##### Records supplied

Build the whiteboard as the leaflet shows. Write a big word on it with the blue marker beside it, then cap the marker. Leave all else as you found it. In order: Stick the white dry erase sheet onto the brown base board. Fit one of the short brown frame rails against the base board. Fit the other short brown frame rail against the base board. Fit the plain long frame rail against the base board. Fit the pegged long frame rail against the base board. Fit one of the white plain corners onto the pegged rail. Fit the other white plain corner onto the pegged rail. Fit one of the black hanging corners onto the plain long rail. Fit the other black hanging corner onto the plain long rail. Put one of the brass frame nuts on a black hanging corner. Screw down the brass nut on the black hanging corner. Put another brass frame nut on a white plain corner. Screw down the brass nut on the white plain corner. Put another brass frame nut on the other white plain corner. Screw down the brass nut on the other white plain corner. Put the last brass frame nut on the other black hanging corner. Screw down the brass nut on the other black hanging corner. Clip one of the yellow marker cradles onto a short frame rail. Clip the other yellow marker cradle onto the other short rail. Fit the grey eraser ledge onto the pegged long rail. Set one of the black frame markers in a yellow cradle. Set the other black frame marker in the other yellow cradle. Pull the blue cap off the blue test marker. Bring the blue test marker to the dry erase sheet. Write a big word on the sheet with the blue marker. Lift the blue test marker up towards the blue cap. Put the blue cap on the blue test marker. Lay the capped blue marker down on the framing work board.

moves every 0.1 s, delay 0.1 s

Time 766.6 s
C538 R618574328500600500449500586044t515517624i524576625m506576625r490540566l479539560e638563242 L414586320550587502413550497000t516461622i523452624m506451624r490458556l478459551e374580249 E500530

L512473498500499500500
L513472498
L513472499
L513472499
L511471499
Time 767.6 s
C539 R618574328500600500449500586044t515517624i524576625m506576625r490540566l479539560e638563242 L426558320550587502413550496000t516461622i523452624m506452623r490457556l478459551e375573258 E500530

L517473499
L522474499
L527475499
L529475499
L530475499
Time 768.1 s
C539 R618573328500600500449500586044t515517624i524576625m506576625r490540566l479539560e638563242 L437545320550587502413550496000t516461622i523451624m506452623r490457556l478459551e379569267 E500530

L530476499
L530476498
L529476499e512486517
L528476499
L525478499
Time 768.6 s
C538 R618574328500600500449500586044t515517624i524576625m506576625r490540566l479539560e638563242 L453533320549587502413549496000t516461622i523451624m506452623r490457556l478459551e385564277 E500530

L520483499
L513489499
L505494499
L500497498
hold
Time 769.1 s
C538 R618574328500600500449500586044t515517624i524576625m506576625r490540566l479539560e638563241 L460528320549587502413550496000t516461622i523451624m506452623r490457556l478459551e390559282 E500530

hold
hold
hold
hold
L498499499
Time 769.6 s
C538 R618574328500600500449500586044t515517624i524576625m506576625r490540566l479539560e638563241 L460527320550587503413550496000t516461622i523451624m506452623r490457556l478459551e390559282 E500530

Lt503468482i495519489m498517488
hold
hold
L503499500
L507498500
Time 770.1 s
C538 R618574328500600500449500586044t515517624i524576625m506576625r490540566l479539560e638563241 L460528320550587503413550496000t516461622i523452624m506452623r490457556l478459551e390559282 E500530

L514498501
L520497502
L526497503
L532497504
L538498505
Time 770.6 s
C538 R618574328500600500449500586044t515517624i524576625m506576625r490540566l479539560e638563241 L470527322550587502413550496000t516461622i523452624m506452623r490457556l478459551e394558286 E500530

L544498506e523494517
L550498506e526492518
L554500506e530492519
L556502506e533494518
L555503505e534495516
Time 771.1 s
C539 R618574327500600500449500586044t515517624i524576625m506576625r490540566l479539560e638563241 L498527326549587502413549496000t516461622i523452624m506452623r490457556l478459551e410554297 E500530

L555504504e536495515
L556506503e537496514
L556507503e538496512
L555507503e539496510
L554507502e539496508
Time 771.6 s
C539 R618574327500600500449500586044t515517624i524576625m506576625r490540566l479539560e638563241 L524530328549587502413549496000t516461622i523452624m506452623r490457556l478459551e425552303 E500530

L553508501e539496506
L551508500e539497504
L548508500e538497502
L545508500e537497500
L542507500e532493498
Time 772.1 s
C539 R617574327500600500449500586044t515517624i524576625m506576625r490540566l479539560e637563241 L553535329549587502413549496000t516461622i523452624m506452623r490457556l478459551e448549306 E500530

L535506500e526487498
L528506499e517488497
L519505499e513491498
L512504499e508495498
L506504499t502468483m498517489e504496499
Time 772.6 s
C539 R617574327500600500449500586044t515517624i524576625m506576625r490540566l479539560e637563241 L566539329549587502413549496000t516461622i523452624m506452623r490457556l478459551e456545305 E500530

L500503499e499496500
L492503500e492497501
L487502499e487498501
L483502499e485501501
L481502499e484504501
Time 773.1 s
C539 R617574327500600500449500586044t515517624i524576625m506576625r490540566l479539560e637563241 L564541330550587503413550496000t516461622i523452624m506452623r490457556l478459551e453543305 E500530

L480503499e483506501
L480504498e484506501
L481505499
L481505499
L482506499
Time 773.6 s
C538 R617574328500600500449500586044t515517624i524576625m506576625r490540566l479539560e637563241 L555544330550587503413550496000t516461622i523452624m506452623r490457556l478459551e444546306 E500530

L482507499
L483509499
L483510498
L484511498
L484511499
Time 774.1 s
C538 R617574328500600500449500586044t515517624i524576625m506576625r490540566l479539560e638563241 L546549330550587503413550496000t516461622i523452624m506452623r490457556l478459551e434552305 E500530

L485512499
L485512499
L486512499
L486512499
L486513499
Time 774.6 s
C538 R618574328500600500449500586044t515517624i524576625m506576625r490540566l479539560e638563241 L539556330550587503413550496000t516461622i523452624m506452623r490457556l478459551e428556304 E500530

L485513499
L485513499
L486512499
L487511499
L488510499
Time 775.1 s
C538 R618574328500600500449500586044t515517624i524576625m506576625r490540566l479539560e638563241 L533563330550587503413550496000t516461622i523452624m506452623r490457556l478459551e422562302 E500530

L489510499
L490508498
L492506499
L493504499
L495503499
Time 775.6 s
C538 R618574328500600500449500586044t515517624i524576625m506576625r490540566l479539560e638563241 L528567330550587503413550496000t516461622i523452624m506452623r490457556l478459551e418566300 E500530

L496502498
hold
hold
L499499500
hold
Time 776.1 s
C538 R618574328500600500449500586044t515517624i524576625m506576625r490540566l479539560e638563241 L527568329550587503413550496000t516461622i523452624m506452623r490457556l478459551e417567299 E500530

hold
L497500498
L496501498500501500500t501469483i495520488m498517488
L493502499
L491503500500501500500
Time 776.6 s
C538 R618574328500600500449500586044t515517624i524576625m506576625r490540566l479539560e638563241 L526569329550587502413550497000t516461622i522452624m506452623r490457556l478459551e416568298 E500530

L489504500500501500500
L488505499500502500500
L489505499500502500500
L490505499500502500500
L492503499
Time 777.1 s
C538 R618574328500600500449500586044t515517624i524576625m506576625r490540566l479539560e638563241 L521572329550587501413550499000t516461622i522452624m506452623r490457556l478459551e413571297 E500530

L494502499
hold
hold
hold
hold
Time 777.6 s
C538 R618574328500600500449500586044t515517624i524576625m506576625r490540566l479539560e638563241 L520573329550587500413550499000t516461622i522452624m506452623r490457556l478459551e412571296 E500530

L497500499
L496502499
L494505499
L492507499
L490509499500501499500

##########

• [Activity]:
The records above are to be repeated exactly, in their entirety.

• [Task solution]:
Build the whiteboard as the leaflet shows. Write a big word on it with the blue marker beside it, then cap the marker. Leave all else as you found it. In order: Stick the white dry erase sheet onto the brown base board. Fit one of the short brown frame rails against the base board. Fit the other short brown frame rail against the base board. Fit the plain long frame rail against the base board. Fit the pegged long frame rail against the base board. Fit one of the white plain corners onto the pegged rail. Fit the other white plain corner onto the pegged rail. Fit one of the black hanging corners onto the plain long rail. Fit the other black hanging corner onto the plain long rail. Put one of the brass frame nuts on a black hanging corner. Screw down the brass nut on the black hanging corner. Put another brass frame nut on a white plain corner. Screw down the brass nut on the white plain corner. Put another brass frame nut on the other white plain corner. Screw down the brass nut on the other white plain corner. Put the last brass frame nut on the other black hanging corner. Screw down the brass nut on the other black hanging corner. Clip one of the yellow marker cradles onto a short frame rail. Clip the other yellow marker cradle onto the other short rail. Fit the grey eraser ledge onto the pegged long rail. Set one of the black frame markers in a yellow cradle. Set the other black frame marker in the other yellow cradle. Pull the blue cap off the blue test marker. Bring the blue test marker to the dry erase sheet. Write a big word on the sheet with the blue marker. Lift the blue test marker up towards the blue cap. Put the blue cap on the blue test marker. Lay the capped blue marker down on the framing work board.

moves every 0.1 s, delay 0.1 s

Time 766.6 s
C538 R618574328500600500449500586044t515517624i524576625m506576625r490540566l479539560e638563242 L414586320550587502413550497000t516461622i523452624m506451624r490458556l478459551e374580249 E500530

L512473498500499500500
L513472498
L513472499
L513472499
L511471499
Time 767.6 s
C539 R618574328500600500449500586044t515517624i524576625m506576625r490540566l479539560e638563242 L426558320550587502413550496000t516461622i523452624m506452623r490457556l478459551e375573258 E500530

L517473499
L522474499
L527475499
L529475499
L530475499
Time 768.1 s
C539 R618573328500600500449500586044t515517624i524576625m506576625r490540566l479539560e638563242 L437545320550587502413550496000t516461622i523451624m506452623r490457556l478459551e379569267 E500530

L530476499
L530476498
L529476499e512486517
L528476499
L525478499
Time 768.6 s
C538 R618574328500600500449500586044t515517624i524576625m506576625r490540566l479539560e638563242 L453533320549587502413549496000t516461622i523451624m506452623r490457556l478459551e385564277 E500530

L520483499
L513489499
L505494499
L500497498
hold
Time 769.1 s
C538 R618574328500600500449500586044t515517624i524576625m506576625r490540566l479539560e638563241 L460528320549587502413550496000t516461622i523451624m506452623r490457556l478459551e390559282 E500530

hold
hold
hold
hold
L498499499
Time 769.6 s
C538 R618574328500600500449500586044t515517624i524576625m506576625r490540566l479539560e638563241 L460527320550587503413550496000t516461622i523451624m506452623r490457556l478459551e390559282 E500530

Lt503468482i495519489m498517488
hold
hold
L503499500
L507498500
Time 770.1 s
C538 R618574328500600500449500586044t515517624i524576625m506576625r490540566l479539560e638563241 L460528320550587503413550496000t516461622i523452624m506452623r490457556l478459551e390559282 E500530

L514498501
L520497502
L526497503
L532497504
L538498505
Time 770.6 s
C538 R618574328500600500449500586044t515517624i524576625m506576625r490540566l479539560e638563241 L470527322550587502413550496000t516461622i523452624m506452623r490457556l478459551e394558286 E500530

L544498506e523494517
L550498506e526492518
L554500506e530492519
L556502506e533494518
L555503505e534495516
Time 771.1 s
C539 R618574327500600500449500586044t515517624i524576625m506576625r490540566l479539560e638563241 L498527326549587502413549496000t516461622i523452624m506452623r490457556l478459551e410554297 E500530

L555504504e536495515
L556506503e537496514
L556507503e538496512
L555507503e539496510
L554507502e539496508
Time 771.6 s
C539 R618574327500600500449500586044t515517624i524576625m506576625r490540566l479539560e638563241 L524530328549587502413549496000t516461622i523452624m506452623r490457556l478459551e425552303 E500530

L553508501e539496506
L551508500e539497504
L548508500e538497502
L545508500e537497500
L542507500e532493498
Time 772.1 s
C539 R617574327500600500449500586044t515517624i524576625m506576625r490540566l479539560e637563241 L553535329549587502413549496000t516461622i523452624m506452623r490457556l478459551e448549306 E500530

L535506500e526487498
L528506499e517488497
L519505499e513491498
L512504499e508495498
L506504499t502468483m498517489e504496499
Time 772.6 s
C539 R617574327500600500449500586044t515517624i524576625m506576625r490540566l479539560e637563241 L566539329549587502413549496000t516461622i523452624m506452623r490457556l478459551e456545305 E500530

L500503499e499496500
L492503500e492497501
L487502499e487498501
L483502499e485501501
L481502499e484504501
Time 773.1 s
C539 R617574327500600500449500586044t515517624i524576625m506576625r490540566l479539560e637563241 L564541330550587503413550496000t516461622i523452624m506452623r490457556l478459551e453543305 E500530

L480503499e483506501
L480504498e484506501
L481505499
L481505499
L482506499
Time 773.6 s
C538 R617574328500600500449500586044t515517624i524576625m506576625r490540566l479539560e637563241 L555544330550587503413550496000t516461622i523452624m506452623r490457556l478459551e444546306 E500530

L482507499
L483509499
L483510498
L484511498
L484511499
Time 774.1 s
C538 R617574328500600500449500586044t515517624i524576625m506576625r490540566l479539560e638563241 L546549330550587503413550496000t516461622i523452624m506452623r490457556l478459551e434552305 E500530

L485512499
L485512499
L486512499
L486512499
L486513499
Time 774.6 s
C538 R618574328500600500449500586044t515517624i524576625m506576625r490540566l479539560e638563241 L539556330550587503413550496000t516461622i523452624m506452623r490457556l478459551e428556304 E500530

L485513499
L485513499
L486512499
L487511499
L488510499
Time 775.1 s
C538 R618574328500600500449500586044t515517624i524576625m506576625r490540566l479539560e638563241 L533563330550587503413550496000t516461622i523452624m506452623r490457556l478459551e422562302 E500530

L489510499
L490508498
L492506499
L493504499
L495503499
Time 775.6 s
C538 R618574328500600500449500586044t515517624i524576625m506576625r490540566l479539560e638563241 L528567330550587503413550496000t516461622i523452624m506452623r490457556l478459551e418566300 E500530

L496502498
hold
hold
L499499500
hold
Time 776.1 s
C538 R618574328500600500449500586044t515517624i524576625m506576625r490540566l479539560e638563241 L527568329550587503413550496000t516461622i523452624m506452623r490457556l478459551e417567299 E500530

hold
L497500498
L496501498500501500500t501469483i495520488m498517488
L493502499
L491503500500501500500
Time 776.6 s
C538 R618574328500600500449500586044t515517624i524576625m506576625r490540566l479539560e638563241 L526569329550587502413550497000t516461622i522452624m506452623r490457556l478459551e416568298 E500530

L489504500500501500500
L488505499500502500500
L489505499500502500500
L490505499500502500500
L492503499
Time 777.1 s
C538 R618574328500600500449500586044t515517624i524576625m506576625r490540566l479539560e638563241 L521572329550587501413550499000t516461622i522452624m506452623r490457556l478459551e413571297 E500530

L494502499
hold
hold
hold
hold
Time 777.6 s
C538 R618574328500600500449500586044t515517624i524576625m506576625r490540566l479539560e638563241 L520573329550587500413550499000t516461622i522452624m506452623r490457556l478459551e412571296 E500530

L497500499
L496502499
L494505499
L492507499
L490509499500501499500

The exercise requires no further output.